Recipe
Spanish Rice with an Egg Crust - (Arroz con Costra)
Posted by : unknown
Preparation time : 10 Min
Cooking time : 1 Hrs 0 Min
Level of difficulty : Medium
Ingredients
6 servings
- 500gr cups rice
- 1 teacup olive oil
- 300gr chicken, cut into chunks
- 300 gr rabbit, cut into chunks
- 6 meatballs
- 1 tomato
- 1 - 1/4 liters white chicken stock or water
- Pinch of saffron
- 200gr chickpeas--soaked and cooked
- 12 eggs
- 3 cloves Garlic
- Salt
Preparation
- Heat the oil in a large ovenproof casserole, fry the chicken, the rabbit and the meatballs, add the garlic and the tomato and simmer slightly. Add the stock and let it boil for a few minutes until the meat is tender.

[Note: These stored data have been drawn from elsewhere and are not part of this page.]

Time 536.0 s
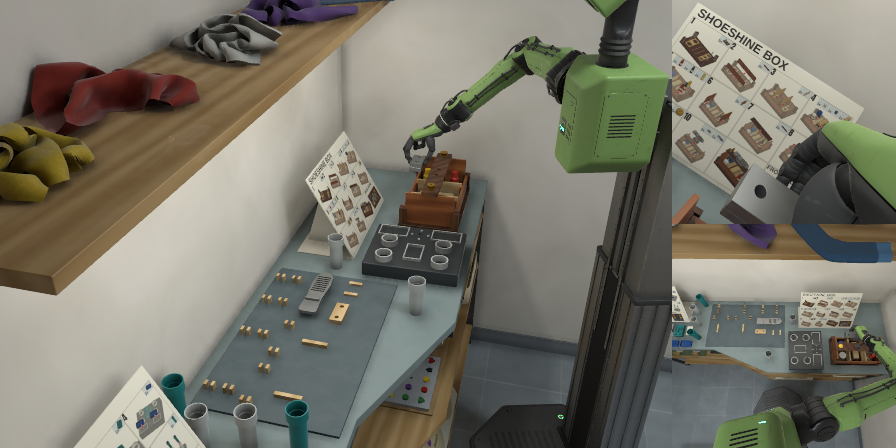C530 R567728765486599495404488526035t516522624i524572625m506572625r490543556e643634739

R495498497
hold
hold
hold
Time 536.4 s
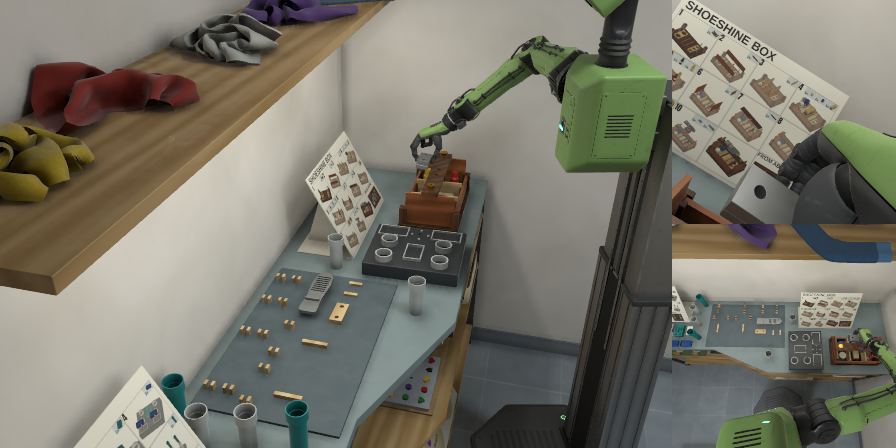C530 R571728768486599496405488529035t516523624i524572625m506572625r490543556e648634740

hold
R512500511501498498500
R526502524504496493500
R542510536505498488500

- Spread the meat over the bottom of an ovenproof casserole; add the dry rice, the chickpeas and saffron. Check the salting of the stock or water and pour it over the rice. Bake uncovered in a medium oven until the rice is almost dry.
- Remove from the oven, Beat the eggs lightly with a little salt, pour them over the rice and put the casserole back into the oven for 8-10 minutes. This gives a rich, thick egg layer; if you want a thinner crust, use half the eggs.